Enough of that...lets move onto the dating room. The dating room is a place I define where someone can go in order to meet other singles with similar interests. A good way to begin to find your dating room is to think about things that interest you (maybe you have always wanted to try skiing) or hobbies you already have. Once you do this, you can find a club that caters to people of that specific interest. All across America there are car clubs, sports clubs, dance clubs, checkers clubs, chess clubs, waterskiing clubs, snow clubs, dog clubs, you name it.

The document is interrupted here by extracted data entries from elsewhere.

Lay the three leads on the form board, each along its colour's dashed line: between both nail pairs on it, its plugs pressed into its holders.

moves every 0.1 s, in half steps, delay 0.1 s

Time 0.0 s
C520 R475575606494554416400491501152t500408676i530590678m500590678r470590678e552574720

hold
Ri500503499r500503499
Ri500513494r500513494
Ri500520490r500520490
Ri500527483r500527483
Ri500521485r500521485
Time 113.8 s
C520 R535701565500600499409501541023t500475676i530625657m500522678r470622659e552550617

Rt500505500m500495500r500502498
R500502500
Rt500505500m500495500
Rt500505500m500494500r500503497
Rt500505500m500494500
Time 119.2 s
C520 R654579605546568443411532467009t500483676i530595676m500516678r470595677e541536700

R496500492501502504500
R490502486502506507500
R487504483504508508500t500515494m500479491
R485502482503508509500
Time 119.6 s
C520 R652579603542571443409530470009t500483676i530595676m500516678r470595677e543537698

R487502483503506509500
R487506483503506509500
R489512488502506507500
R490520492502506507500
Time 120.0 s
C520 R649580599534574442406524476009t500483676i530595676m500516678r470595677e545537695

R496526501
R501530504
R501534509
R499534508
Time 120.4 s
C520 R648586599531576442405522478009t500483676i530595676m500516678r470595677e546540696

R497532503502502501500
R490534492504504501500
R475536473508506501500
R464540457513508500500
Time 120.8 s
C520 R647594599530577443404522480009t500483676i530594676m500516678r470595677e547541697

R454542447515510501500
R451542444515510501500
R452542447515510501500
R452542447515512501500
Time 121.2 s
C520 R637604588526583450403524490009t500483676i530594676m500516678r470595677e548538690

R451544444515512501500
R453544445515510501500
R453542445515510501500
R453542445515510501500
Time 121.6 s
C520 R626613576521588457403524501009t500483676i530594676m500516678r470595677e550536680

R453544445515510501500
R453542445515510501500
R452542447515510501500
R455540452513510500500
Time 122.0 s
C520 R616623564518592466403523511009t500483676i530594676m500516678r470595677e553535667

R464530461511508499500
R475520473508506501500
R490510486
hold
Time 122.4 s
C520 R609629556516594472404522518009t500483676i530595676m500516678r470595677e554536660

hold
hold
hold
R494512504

Once you have a few ideas written down, you can begin to gather the necessary information about the clubs or events that occur in your city or region. Look in your local newspaper for a variety of interesting options, including neighborhood picnics, fireman breakfasts, charity singles auctions (where dates with local men and women are auctioned off for charity), travel tours, public dances (ones not held in a bar or a pub, such as a beginner's square dance), charity events or even a beginners salsa dance night. For dances, make sure that it's not a "partner necessary" event by calling ahead.

Other search options are to type in your Internet Browser: http://www.citysearch.com to find out the local happenings in your area. Another effective way to meet someone would be to volunteer for a charity, such as the Special Olympics, Make-A-Wish Foundation, United Way or UNICEF, to name a few. It's important to participate with sincerity, but you may also meet your soul mate there. You may find someone who will most likely have the same philanthropic views that you do.

Finally, while I don't know anyone who has participated in the Singles International Club, I have heard of it. Check out your local chapter (search the Internet for specifics) as they hold dances and picnics for singles to meet. They also have the Singles Travel International Club. This is just a short list of good meeting places to get the ball rolling. However, no matter which place you choose to go, remember that in all of your approaches its best not to try to be "suave" or "debonair." Be yourself. Smile so that your eyes shine and be genuine. You will go much further if you behave in a kind manner than if you put on an act.

The point is to think outside the box. Here are a few more ideas for you to grab onto: Go to a super market at a specified time (I explain this technique in my book, Winning Points with the Woman in Your Life One Touchdown at a Time, but it's too lengthy to go over here), go to your local coffee shop, search your local newspaper for social events such as holiday hay rides, pancake breakfasts, library socials, etc.

A little side note for those of you who are bitterly shy: In a football game, "freezing" occurs when a player holds the ball for a long period of time without attempting to score points. You can't "freeze" if you want to participate in the game of love. You MUST forgo shyness. You will never make it onto the playing field until you do. There is nothing anyone can say or do, no magic potions or pills and no amount of coaching that will do this for you. Practice in the mirror or on a friend to help you overcome it. Join a theater group and get on stage. That will throw you into the spotlight and may help you overcome your fears.

Many of you are reading this article because you have had the same results in your dating experiences over and over again. How can you change that pattern? It's a very easy solution, but one that takes a lot of work when you have a pattern you have engrained in your subconscious mind and that is: If you want the same results, do the same things you have always done. If you want different results, you must do something different!